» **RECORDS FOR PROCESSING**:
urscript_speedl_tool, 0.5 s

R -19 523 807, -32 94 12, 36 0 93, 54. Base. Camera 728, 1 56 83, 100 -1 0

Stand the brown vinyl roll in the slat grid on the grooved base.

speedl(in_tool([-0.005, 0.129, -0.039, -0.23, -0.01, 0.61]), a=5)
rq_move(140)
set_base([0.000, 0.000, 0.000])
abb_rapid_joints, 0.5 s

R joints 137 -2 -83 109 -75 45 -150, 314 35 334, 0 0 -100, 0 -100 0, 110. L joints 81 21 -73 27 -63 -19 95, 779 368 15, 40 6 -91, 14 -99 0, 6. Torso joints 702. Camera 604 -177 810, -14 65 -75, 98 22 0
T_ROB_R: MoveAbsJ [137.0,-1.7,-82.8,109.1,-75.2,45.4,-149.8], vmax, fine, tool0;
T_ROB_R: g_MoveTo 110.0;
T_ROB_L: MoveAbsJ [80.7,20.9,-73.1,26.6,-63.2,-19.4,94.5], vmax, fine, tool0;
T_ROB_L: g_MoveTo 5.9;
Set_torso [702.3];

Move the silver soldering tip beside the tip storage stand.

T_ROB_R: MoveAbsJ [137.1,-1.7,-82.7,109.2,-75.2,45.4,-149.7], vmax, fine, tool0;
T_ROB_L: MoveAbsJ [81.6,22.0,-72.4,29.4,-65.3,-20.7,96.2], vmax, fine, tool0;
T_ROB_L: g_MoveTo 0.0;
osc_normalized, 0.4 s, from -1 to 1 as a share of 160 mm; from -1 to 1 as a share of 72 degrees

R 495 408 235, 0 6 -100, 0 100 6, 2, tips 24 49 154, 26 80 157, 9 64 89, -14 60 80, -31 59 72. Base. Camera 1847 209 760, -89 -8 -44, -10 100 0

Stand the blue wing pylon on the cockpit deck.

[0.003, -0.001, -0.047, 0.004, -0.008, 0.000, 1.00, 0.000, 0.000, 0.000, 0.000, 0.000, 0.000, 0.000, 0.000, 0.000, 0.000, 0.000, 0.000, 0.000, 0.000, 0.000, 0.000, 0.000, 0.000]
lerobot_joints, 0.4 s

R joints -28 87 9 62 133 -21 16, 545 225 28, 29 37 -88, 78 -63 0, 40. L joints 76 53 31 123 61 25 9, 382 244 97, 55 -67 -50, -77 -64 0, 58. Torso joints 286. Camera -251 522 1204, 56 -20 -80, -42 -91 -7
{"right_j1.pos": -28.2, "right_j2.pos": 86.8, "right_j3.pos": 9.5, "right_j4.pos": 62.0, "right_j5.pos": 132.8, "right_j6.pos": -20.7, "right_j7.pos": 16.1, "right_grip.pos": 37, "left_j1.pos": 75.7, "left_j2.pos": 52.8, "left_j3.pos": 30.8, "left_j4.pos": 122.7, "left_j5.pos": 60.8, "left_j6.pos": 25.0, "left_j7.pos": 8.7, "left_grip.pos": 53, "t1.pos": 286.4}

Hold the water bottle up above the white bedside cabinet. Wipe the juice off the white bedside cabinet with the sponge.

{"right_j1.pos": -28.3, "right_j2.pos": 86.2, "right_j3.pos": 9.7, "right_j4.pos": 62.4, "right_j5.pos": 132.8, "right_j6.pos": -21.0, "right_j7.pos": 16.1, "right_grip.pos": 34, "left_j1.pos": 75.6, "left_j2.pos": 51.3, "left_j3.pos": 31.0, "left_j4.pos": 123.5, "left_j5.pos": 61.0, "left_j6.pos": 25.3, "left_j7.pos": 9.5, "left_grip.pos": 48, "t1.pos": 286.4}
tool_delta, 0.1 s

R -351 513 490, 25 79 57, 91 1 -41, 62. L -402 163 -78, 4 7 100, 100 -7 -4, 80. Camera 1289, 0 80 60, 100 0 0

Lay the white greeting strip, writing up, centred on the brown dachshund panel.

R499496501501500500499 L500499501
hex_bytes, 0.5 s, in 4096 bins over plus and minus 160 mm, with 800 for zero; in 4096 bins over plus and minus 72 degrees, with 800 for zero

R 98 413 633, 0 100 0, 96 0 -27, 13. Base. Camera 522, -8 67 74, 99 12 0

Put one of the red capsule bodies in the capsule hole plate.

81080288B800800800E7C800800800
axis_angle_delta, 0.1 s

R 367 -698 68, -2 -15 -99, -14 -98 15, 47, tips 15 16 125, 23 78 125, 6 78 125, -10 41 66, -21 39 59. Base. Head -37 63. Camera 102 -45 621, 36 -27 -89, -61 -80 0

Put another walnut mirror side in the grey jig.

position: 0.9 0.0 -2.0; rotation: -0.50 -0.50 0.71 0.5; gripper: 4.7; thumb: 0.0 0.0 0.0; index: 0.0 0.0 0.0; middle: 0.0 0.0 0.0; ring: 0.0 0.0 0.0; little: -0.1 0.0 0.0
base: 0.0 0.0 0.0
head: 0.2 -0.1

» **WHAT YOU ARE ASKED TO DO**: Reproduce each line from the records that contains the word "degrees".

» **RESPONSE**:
osc_normalized, 0.4 s, from -1 to 1 as a share of 160 mm; from -1 to 1 as a share of 72 degrees
hex_bytes, 0.5 s, in 4096 bins over plus and minus 160 mm, with 800 for zero; in 4096 bins over plus and minus 72 degrees, with 800 for zero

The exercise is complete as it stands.